We use the /robots.txt file to give instructions about our site to web robots; this is called The Robots Exclusion Protocol.

Simply, the robots.txt is a very simple text file that is placed on our root directory. For example http://urbanoalvarez.es/robots.txt. This file tells search engines and other robots which areas of our site they are allowed to visit and index.
The only thing you must take into account is that ONLY one robots.txt file is allowed on our site and ONLY in the root directory (where our home page is)

TRUE: http://urbanoalvarez.es/robots.txt (Works)

FALSE: http://urbanoalvarez.es/images/robots.txt (Doesn't work)

All major search engine spiders respect this file, but unfortunately most spambots (email collectors, harvesters) do not. If you want security on your site or if you have files or contents to hide, you have to actually put the files in a protected directory, you can't trust the robots.txt file only.

Setting up our file

So what programs we need to create it? Just the good ol'notebook or any text editor program. All we need to do is to create a new text file, and rename it!
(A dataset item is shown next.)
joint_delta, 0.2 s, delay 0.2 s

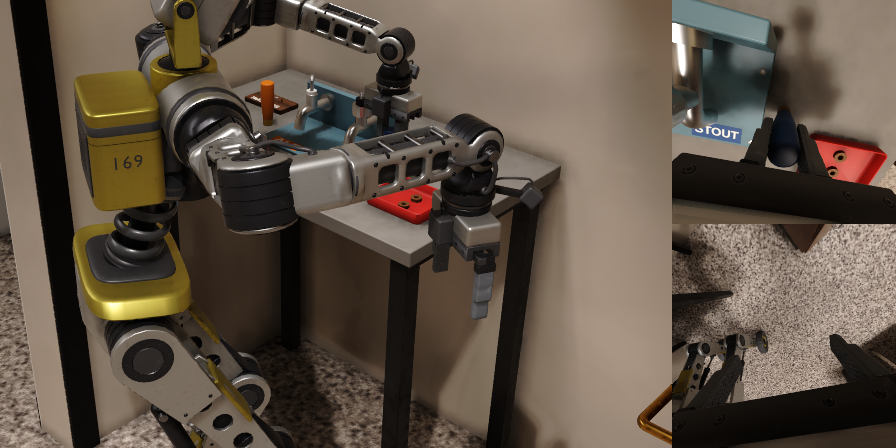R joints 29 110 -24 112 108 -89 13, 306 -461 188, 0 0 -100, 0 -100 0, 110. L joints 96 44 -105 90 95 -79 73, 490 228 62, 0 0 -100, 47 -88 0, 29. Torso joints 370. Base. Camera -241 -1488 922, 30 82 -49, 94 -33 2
Attention, the name has to be "robots.txt", cannot be "robot.txt" or "Robot.txt" or "robots.TXT".
Simple, no Caps and robots!

Writing the rules

Now that we are starting to write in it, a simple robots.txt looks like this.

User-agent: *
Disallow:

The "User-agent: *" means this section applies to all robots, the wildcard "*" means all bots. The "Disallow: " tells the robots that they can go anywhere they want.

User-agent: *
Disallow: /

A wildcard "*" is used in this one too, so all bots must read this. But in this one, there is a little difference, a slash "/" in the Disallow line, which means "don't allow anything to be crwaled", so the bots won't crawl you website, the good ones of course ;)
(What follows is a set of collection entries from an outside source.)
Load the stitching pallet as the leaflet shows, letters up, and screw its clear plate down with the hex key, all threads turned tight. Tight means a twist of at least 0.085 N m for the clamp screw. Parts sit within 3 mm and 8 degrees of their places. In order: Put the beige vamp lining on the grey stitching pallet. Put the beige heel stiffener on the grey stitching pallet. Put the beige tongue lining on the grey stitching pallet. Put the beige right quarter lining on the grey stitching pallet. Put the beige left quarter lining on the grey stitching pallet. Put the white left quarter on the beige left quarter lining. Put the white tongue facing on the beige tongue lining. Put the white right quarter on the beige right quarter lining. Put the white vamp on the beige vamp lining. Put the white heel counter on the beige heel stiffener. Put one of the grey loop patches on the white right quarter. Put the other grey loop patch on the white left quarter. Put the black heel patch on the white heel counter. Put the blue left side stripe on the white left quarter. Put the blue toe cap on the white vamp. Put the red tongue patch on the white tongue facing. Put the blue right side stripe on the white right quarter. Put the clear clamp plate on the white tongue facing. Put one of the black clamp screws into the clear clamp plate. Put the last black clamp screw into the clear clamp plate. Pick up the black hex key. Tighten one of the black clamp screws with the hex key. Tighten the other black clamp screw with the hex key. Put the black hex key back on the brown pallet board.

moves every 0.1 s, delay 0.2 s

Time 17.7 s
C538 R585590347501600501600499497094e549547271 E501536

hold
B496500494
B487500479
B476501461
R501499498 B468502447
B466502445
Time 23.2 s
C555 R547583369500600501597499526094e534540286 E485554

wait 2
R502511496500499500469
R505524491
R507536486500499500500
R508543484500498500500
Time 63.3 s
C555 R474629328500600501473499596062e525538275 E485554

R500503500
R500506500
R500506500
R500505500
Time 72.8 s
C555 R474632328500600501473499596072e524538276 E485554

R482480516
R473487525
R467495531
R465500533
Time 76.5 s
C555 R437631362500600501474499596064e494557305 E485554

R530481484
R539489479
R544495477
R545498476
If we want all the bots to read this text file, we should insert a "wildcard (*)" in the User-agent line. And when we leave the Disallow: line blank, it means come crawl my site you bots!, and when there is a slash it means keep out! Simple. This is the simplest way, now we can learn how to keep some bots crawling and some not.

Advanced rules

The User-agent line is the part we are going to work on to define the bot's identity and behavior. For example if we want the google bot to crawl the site but the yahoo bot not, how will our text file look?

User-agent: googlebot
Disallow:

User-agent: yahoo-slurp
Disallow: /

In this sample, we called the googlebot and left the disallow line blank so we said crawl my website. And in the second line we called the yahoo bot but in the disallow line we have a slash so we wanted it to go away.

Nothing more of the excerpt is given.